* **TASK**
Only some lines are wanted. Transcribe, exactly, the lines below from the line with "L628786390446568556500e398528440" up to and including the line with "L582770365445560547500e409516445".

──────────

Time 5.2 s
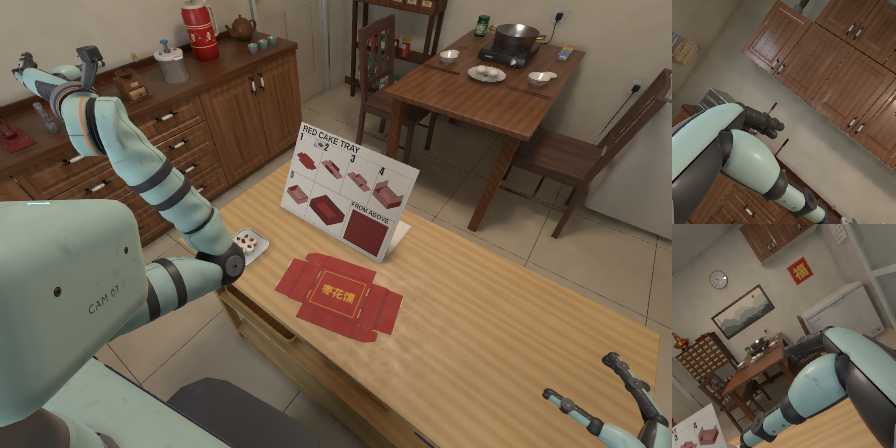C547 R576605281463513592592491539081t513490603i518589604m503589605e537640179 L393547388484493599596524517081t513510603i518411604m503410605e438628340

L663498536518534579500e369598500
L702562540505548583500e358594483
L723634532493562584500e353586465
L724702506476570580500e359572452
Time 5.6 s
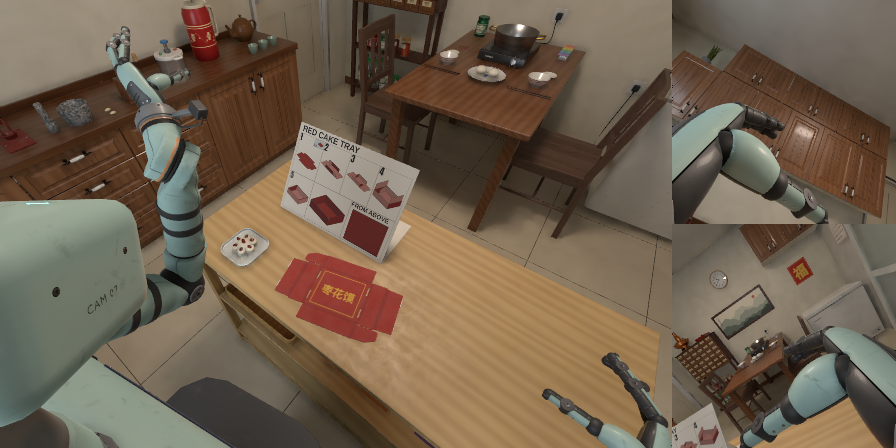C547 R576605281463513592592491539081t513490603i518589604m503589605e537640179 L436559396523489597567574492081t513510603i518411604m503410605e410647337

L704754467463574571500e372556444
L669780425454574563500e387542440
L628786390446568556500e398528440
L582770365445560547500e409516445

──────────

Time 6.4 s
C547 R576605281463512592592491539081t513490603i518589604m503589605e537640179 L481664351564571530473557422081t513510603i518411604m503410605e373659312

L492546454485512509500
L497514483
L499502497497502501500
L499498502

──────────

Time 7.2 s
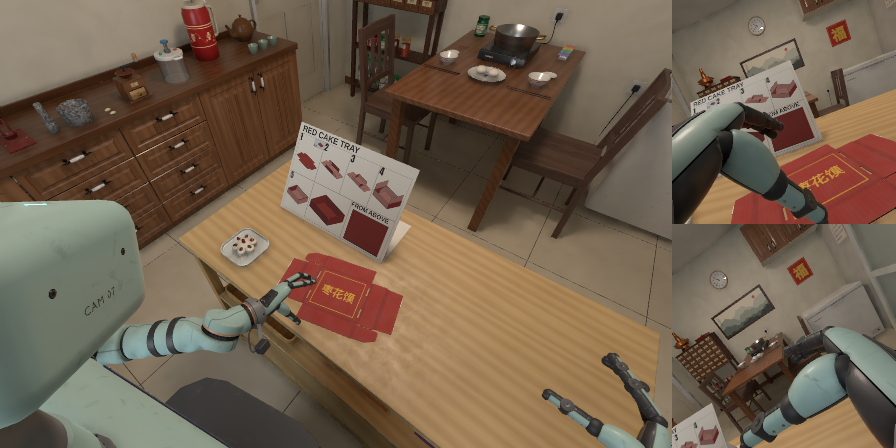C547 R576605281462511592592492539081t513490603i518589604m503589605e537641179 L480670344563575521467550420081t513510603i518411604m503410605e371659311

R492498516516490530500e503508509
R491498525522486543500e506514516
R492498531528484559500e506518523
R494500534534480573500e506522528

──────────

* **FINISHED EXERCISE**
L628786390446568556500e398528440
L582770365445560547500e409516445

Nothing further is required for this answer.